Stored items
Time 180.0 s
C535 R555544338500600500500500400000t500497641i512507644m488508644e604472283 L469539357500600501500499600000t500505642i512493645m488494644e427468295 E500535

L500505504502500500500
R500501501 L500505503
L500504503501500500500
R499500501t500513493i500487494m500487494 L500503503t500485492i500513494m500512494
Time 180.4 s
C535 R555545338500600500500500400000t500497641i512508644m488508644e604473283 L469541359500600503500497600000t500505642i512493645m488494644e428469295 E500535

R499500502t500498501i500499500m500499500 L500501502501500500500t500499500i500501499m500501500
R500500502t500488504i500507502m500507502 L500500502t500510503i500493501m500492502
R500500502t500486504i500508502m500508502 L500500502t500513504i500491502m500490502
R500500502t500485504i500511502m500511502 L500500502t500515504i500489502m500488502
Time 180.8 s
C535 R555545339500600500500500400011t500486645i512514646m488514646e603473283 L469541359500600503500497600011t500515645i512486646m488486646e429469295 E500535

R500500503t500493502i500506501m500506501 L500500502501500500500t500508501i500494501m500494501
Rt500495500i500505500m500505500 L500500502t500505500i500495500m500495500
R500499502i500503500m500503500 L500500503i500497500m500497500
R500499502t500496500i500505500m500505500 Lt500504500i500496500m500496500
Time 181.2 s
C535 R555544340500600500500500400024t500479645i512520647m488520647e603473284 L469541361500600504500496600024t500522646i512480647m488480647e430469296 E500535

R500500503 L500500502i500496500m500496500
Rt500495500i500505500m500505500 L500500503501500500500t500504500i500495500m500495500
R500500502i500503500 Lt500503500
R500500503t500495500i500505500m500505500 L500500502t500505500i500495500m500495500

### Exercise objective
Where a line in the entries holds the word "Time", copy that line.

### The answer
Time 180.0 s
Time 180.4 s
Time 180.8 s
Time 181.2 s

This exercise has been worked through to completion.